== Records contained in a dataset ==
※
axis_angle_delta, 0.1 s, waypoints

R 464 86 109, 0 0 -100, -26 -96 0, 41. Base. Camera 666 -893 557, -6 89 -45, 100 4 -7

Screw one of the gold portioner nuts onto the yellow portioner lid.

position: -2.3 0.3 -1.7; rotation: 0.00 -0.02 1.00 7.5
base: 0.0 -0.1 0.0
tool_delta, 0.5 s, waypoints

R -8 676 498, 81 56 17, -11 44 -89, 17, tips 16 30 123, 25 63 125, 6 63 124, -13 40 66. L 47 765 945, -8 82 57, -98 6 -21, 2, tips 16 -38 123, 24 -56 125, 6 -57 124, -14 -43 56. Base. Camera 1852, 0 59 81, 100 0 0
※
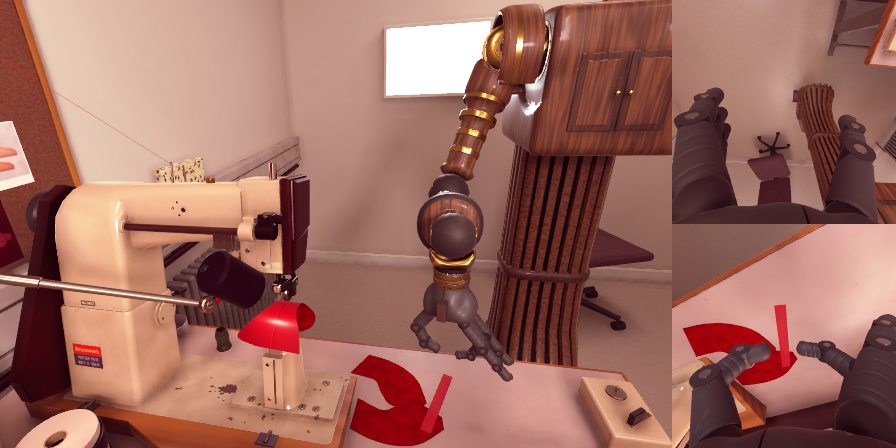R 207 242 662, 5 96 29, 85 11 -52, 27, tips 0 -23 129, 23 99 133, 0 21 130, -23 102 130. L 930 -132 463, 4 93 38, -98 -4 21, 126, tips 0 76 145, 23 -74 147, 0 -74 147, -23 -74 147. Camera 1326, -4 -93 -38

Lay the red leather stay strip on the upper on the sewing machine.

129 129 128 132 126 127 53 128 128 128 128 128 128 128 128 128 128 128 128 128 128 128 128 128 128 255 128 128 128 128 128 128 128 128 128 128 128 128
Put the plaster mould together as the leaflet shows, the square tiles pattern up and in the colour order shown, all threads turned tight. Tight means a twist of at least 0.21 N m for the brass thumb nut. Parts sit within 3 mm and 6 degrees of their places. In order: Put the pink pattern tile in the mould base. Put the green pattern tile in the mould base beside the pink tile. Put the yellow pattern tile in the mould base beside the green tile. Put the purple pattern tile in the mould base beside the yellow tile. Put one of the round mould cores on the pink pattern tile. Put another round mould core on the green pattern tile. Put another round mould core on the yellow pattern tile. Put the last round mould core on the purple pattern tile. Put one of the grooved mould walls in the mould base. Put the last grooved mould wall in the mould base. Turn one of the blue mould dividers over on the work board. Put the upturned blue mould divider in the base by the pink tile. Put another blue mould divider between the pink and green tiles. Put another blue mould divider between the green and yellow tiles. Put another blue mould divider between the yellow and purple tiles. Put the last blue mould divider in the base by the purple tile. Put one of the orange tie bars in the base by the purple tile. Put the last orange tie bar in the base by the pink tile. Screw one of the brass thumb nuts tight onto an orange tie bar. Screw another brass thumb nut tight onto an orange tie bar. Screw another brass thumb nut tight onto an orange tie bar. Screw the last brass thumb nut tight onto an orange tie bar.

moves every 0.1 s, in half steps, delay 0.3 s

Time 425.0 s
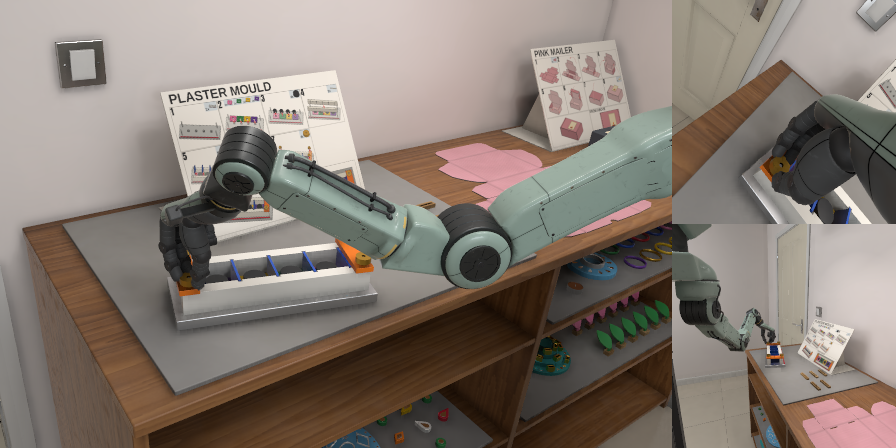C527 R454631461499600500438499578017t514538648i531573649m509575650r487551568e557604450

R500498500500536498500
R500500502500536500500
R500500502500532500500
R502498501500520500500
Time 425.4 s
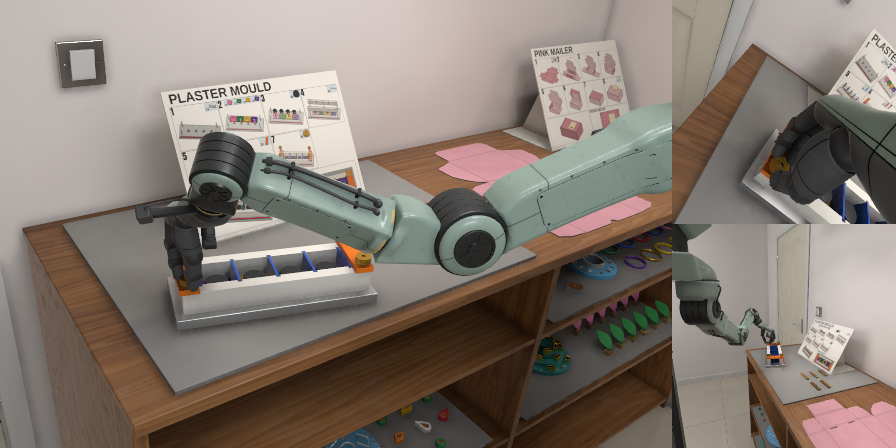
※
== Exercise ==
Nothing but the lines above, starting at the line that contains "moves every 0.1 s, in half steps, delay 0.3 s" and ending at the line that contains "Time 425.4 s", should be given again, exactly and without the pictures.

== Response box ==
moves every 0.1 s, in half steps, delay 0.3 s

Time 425.0 s
C527 R454631461499600500438499578017t514538648i531573649m509575650r487551568e557604450

R500498500500536498500
R500500502500536500500
R500500502500532500500
R502498501500520500500
Time 425.4 s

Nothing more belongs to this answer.